While Cook’s slick comment proves he is happily aware of both the players’ perceived and endowed position, he couldn’t be more wrong about Thomas’ personal turnaround. “Rob really went off the rails for a while,” says Douchette, referring to the touring years with Yourself or Someone Like You. “There was a moment when him and I were flying to the UK and he was really trashed. I took him aside and said ‘what the fuck?’-He has told me many times afterward, that that was a pivotal moment where he went ‘okay, I need to slow down’.”

Cook’s opinion mirrors the thoughts of most, give a young man the key to every city he performs and a team of ‘yes men’, and bedlam will ensue. “Quite honestly, us making a gig, a lot of people’s jobs depended on that,” Cook states. “No body was going to tell you ‘look dude you’re really fucked up,’ everyone was like ‘just grab his luggage and get him on the plane’.”

It’s fitting that Douchette and Cook are in Australia without Thomas; throughout their career the band have spent years waiting in the wings, preparing the band’s next venture while the frontman fulfils his solo commitments or collaborations. All five members were in Sydney in 2010 when a plan was hatched for upcoming album North; Thomas was about to tour his second record Cradlesong, so the four members prepared around sixty songs in the interim.
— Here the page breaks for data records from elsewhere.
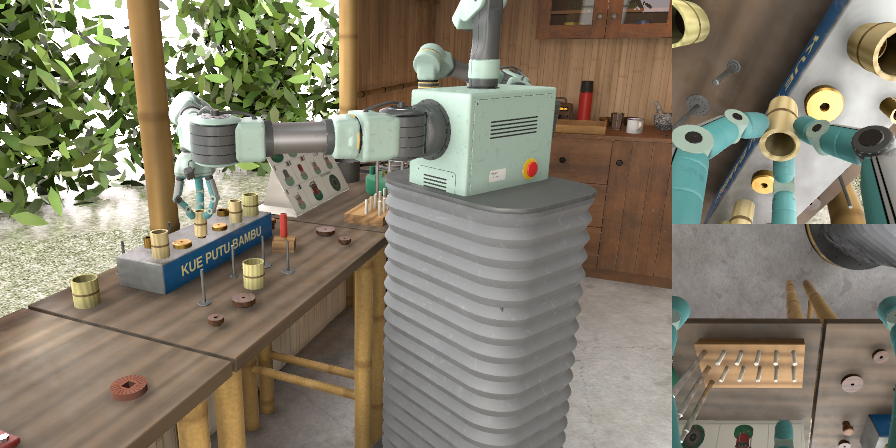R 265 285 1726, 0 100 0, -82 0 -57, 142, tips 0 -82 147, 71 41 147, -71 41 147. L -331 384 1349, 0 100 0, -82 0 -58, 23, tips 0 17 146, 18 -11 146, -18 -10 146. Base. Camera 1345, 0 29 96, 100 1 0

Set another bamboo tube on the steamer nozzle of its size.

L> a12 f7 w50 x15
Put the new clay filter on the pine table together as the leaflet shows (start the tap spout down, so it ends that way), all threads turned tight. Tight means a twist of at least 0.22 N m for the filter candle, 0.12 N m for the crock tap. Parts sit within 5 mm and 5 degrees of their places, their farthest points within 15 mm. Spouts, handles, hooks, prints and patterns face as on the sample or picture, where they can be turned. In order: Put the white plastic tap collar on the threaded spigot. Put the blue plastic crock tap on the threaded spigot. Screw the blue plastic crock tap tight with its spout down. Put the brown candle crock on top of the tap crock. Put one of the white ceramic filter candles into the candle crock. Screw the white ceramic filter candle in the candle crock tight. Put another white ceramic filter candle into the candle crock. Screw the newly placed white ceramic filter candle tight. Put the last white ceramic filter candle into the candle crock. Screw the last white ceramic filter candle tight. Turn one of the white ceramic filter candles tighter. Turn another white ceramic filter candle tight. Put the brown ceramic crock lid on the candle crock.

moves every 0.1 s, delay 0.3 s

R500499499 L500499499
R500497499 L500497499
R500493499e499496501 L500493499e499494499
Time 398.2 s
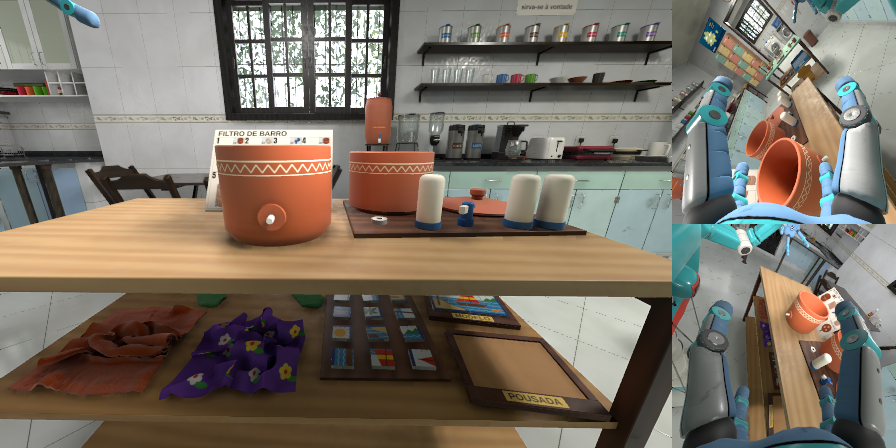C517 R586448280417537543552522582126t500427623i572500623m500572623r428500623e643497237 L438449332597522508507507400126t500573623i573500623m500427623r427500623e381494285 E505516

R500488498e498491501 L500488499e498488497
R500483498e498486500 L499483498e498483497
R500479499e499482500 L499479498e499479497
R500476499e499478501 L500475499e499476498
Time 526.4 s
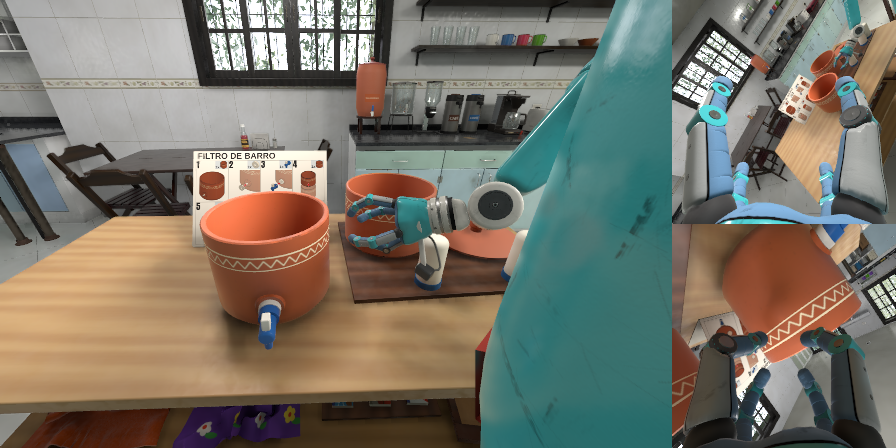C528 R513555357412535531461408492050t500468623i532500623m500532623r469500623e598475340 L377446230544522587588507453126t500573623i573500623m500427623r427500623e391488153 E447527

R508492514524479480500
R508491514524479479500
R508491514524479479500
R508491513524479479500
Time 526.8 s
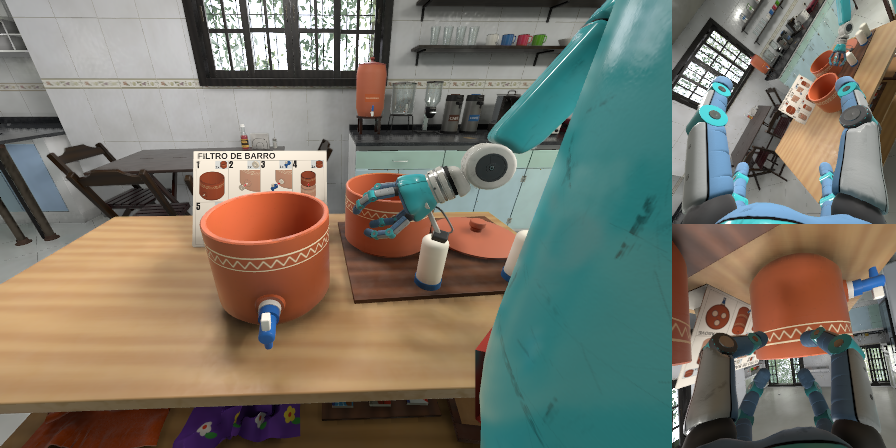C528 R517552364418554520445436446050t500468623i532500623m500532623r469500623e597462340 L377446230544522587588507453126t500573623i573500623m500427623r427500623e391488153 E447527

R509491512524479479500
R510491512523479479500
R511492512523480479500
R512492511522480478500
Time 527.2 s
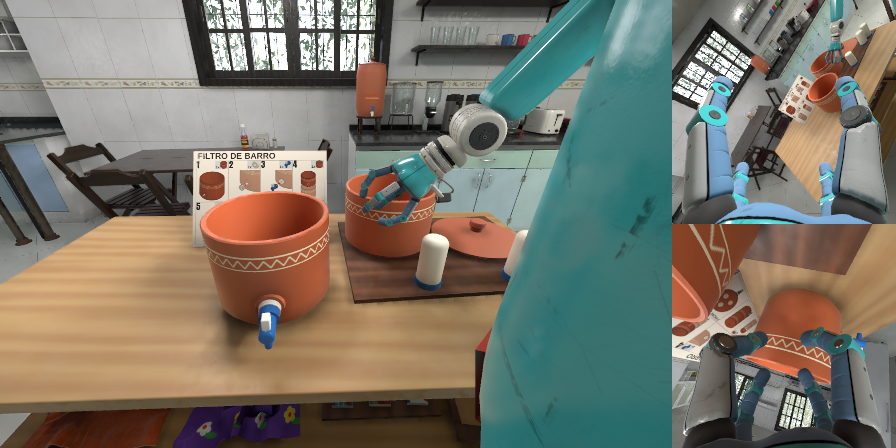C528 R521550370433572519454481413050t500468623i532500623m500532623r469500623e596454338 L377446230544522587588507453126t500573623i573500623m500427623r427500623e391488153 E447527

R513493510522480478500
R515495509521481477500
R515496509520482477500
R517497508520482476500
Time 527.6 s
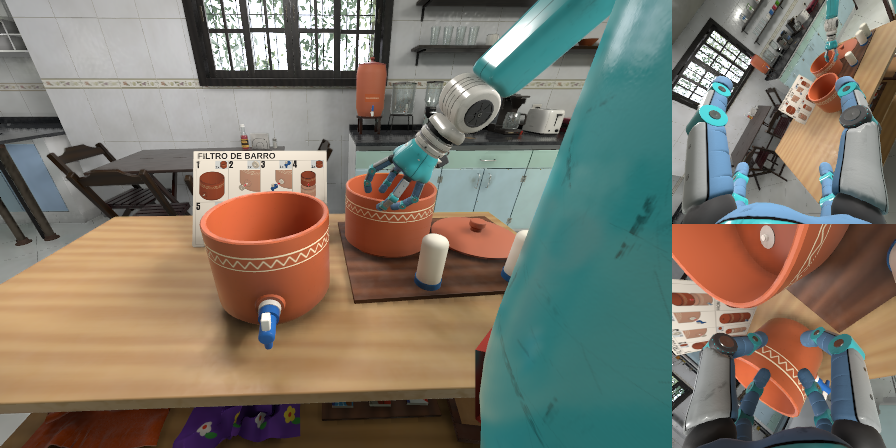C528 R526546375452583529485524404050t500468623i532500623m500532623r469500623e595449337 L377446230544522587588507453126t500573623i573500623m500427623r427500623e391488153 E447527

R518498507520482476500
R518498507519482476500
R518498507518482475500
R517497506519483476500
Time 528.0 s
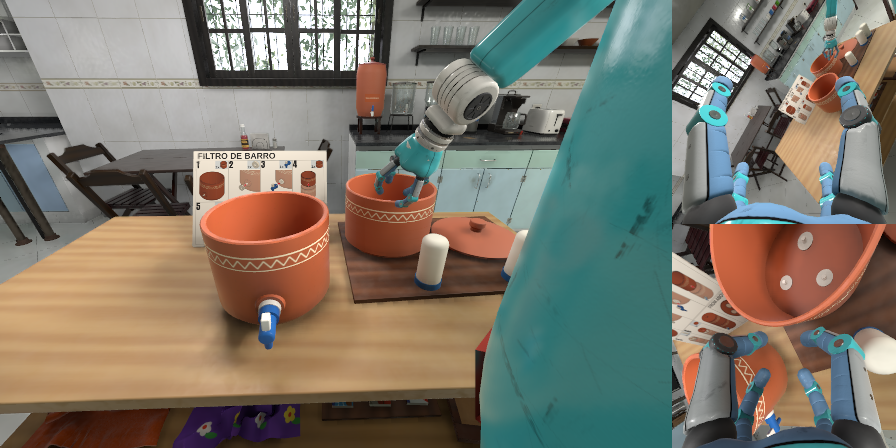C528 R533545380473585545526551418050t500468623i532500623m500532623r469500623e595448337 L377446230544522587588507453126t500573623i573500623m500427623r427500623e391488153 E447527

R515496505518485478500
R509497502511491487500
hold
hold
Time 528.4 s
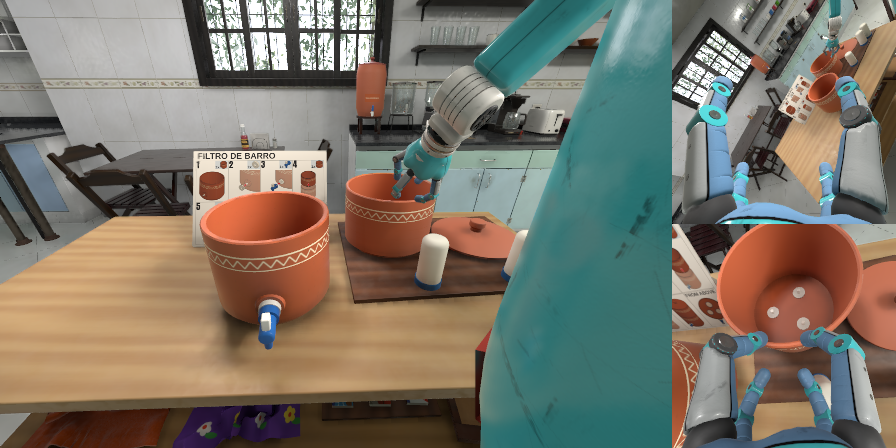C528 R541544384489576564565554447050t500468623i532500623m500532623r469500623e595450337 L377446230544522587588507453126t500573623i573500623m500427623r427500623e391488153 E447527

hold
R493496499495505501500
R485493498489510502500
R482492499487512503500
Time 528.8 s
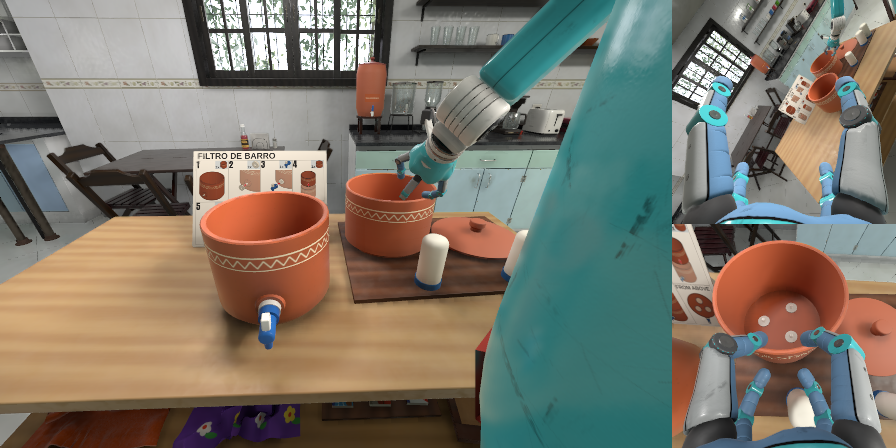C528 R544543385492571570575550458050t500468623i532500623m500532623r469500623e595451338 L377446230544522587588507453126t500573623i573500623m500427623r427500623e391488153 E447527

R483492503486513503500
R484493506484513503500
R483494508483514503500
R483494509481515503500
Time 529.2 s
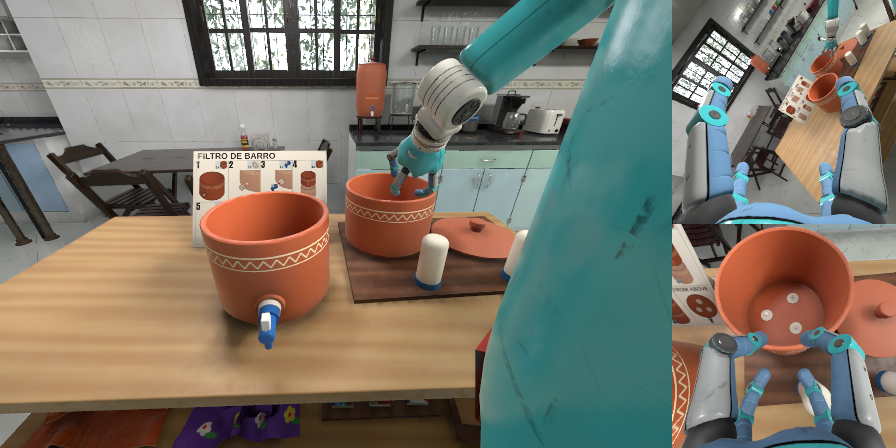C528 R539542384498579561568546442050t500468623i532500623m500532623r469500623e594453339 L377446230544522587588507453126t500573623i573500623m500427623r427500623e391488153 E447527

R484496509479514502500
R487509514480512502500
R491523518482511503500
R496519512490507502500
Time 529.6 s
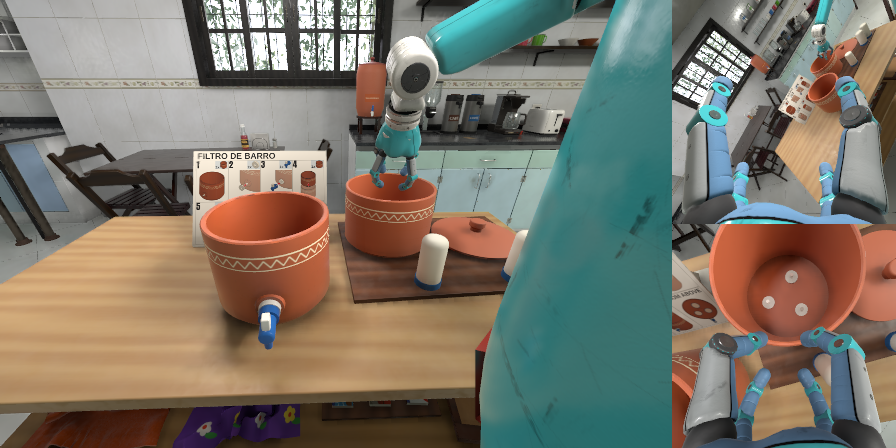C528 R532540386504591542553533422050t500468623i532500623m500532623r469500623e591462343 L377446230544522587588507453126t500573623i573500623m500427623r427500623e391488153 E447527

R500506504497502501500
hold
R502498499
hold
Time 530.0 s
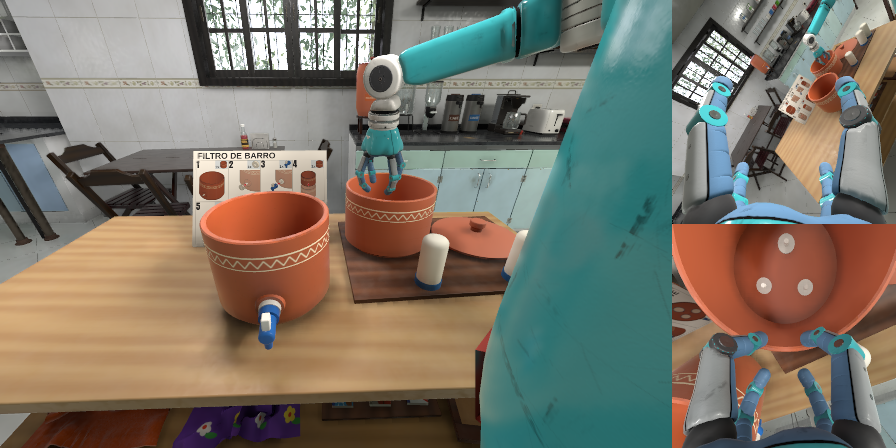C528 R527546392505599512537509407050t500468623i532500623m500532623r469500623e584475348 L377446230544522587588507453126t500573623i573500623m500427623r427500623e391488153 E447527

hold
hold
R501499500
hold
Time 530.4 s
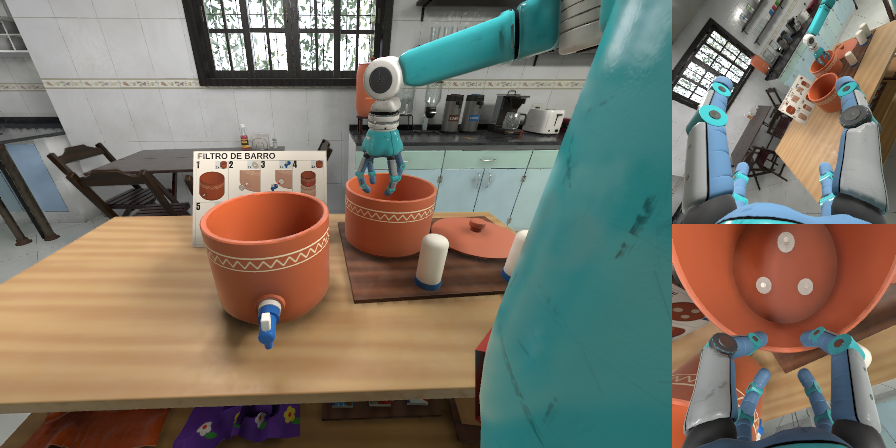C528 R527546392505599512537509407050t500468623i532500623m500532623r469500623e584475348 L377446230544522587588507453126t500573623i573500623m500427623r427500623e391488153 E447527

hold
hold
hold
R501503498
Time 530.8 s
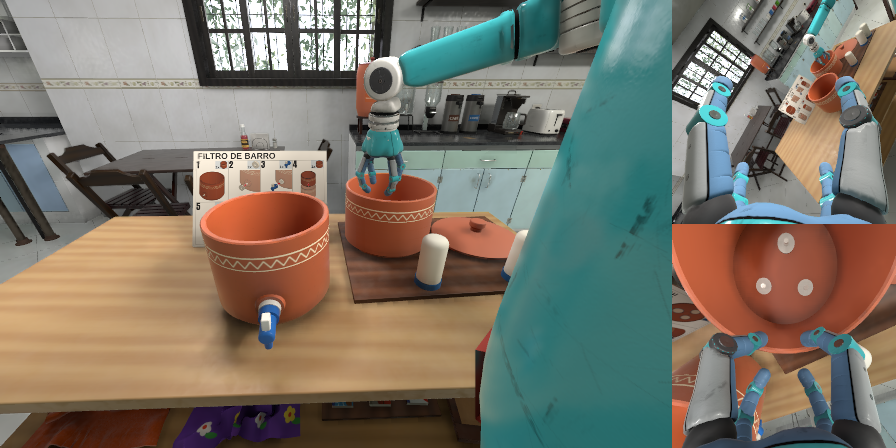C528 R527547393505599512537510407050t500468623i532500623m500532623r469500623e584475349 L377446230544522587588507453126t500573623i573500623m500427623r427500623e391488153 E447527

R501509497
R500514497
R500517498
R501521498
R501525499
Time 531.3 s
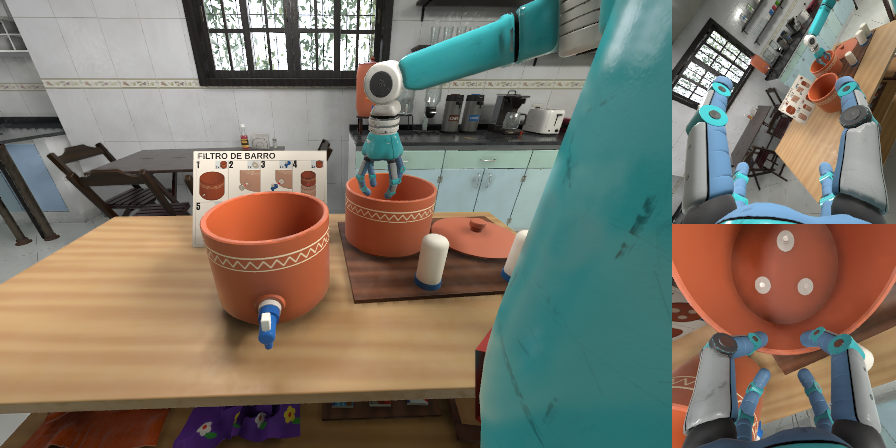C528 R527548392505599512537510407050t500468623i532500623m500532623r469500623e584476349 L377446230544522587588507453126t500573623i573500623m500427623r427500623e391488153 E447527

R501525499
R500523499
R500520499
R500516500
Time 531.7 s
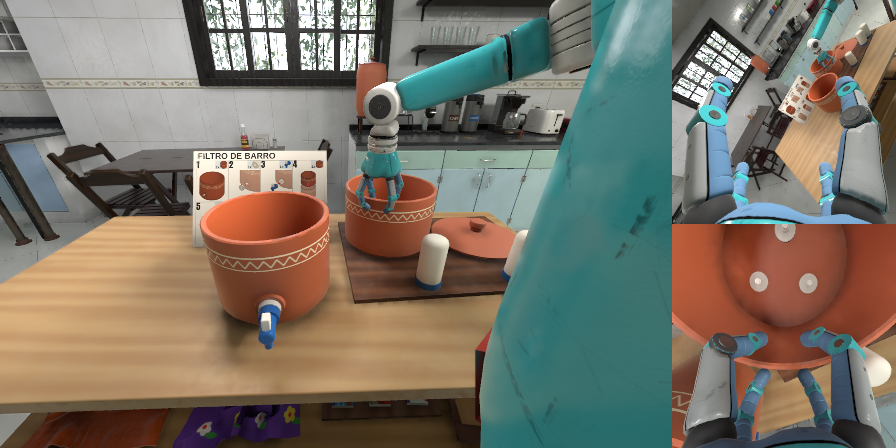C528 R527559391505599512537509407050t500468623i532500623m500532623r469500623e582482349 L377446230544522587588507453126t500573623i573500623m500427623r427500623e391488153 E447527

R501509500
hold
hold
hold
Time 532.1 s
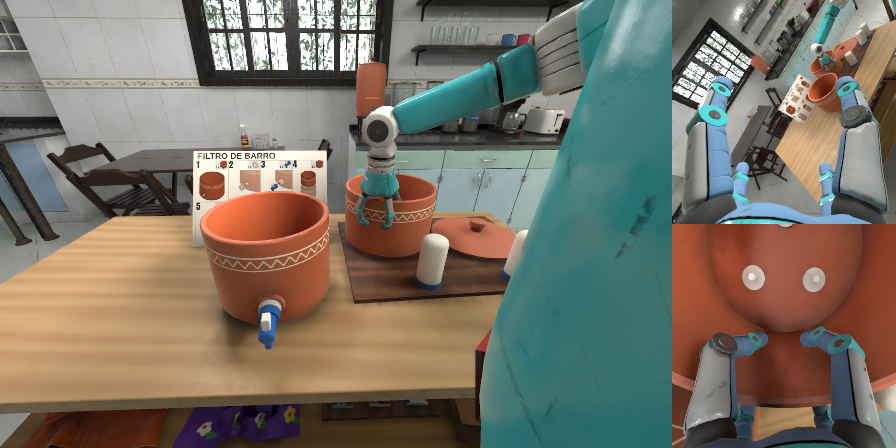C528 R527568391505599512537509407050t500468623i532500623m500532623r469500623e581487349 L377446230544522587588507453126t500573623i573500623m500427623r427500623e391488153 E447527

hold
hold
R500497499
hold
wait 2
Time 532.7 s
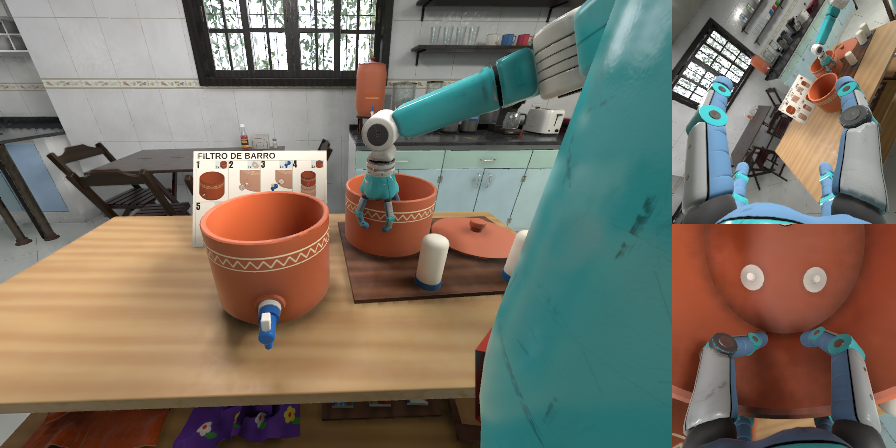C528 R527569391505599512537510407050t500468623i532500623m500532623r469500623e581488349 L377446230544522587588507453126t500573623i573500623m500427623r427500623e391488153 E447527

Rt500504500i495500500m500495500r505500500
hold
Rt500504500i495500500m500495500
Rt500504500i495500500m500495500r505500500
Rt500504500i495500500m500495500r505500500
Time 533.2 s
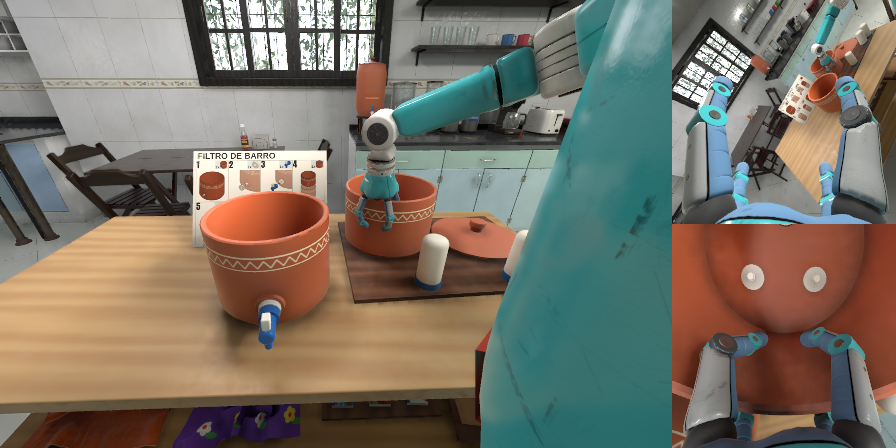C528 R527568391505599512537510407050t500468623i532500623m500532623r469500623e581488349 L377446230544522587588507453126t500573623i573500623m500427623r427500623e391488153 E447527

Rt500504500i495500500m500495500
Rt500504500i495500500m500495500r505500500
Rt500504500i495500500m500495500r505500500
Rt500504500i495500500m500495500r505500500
Over the next three years, the group would meet at each other’s personal studios culminating demos and capturing the vibe of each city before renting a house with a basement studio in Nashville.

“That kind of got out of hand,” grants Douchette. “We were left to our own devices and we kind of got overwhelmed with the amount of material and the amount of different ways we could take it.” This was also the first time Thomas, Douchette and Cook sat down together to write music. “It was hard for Rob, it was hard for us, at first,” accepts Douchette. Cook cuts in; “which is understandable. Rob felt like he was being demoted a little bit.”

“At the end of the day it didn’t really matter,” continues Douchette. “If Rob wrote all the best songs on the record then it would be a record of all Rob’s songs… but he’s as attached to the songs that are the three of us as he is the songs that are just his.”


After calling in longtime producer Matt Serletic the band spent three months recording the direction he guided them toward and although the band says first single She’s So Mean isn’t at all indicative of the record as a whole, it does pave a more pop rock path. “We talked about [a backlash] with She’s So Mean,” acknowledges Cook. “We’ve seen it on the Internet already. There’s going to be people who really love it and then there’s going to be people that think it’s too poppy. Whatever, it’s how it is.”
Admittedly, a pop direction shouldn’t come as a surprise to fans who have followed Matchbox Twenty from their embryonic days, tracks like Real World in 1998 and How Far We’ve Come in 2007 all have hook and bridge elements that weave through the band’s grunge genesis. “We’re big fans of pop music,” smiles Douchette. Cook is more philosophical, North holds a bigger creative slice than he’s ever offered before; after a five year cessation it’s clear the band have a lot riding on this new leaning.

“You just never know, the very thing that destroys your sound could be the very thing that is the identity of new direction or personality.”